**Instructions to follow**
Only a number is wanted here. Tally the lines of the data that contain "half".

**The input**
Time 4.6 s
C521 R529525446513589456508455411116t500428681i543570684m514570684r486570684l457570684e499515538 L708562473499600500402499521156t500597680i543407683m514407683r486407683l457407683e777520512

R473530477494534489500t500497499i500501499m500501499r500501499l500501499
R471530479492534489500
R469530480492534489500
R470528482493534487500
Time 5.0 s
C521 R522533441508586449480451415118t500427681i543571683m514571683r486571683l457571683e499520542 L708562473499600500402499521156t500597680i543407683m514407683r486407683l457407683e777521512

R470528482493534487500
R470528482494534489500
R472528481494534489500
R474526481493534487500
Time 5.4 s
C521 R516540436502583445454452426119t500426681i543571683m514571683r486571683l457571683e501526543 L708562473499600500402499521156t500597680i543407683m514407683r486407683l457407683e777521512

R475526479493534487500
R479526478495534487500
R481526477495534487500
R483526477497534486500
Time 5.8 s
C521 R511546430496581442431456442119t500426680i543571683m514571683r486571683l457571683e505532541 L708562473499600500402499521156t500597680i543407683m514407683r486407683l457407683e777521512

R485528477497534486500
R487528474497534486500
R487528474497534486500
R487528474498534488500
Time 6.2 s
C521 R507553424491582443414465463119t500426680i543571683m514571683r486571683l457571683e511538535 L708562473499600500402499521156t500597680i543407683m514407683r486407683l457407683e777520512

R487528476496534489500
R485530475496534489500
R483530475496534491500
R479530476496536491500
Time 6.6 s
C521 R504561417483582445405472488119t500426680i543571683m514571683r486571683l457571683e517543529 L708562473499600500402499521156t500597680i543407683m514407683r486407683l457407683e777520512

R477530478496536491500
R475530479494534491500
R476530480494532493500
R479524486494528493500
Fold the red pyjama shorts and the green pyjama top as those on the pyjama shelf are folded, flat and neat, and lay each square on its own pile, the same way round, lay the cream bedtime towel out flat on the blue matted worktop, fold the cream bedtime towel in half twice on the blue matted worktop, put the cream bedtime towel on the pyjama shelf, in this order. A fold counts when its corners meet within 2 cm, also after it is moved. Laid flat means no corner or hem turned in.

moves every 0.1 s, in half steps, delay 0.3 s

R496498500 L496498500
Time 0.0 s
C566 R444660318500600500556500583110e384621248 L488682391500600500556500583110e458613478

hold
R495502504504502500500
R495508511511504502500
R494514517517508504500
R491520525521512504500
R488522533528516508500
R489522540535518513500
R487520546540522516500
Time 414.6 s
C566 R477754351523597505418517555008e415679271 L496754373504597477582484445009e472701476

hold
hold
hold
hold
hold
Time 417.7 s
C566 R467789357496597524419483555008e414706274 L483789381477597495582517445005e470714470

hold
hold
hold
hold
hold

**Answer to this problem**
2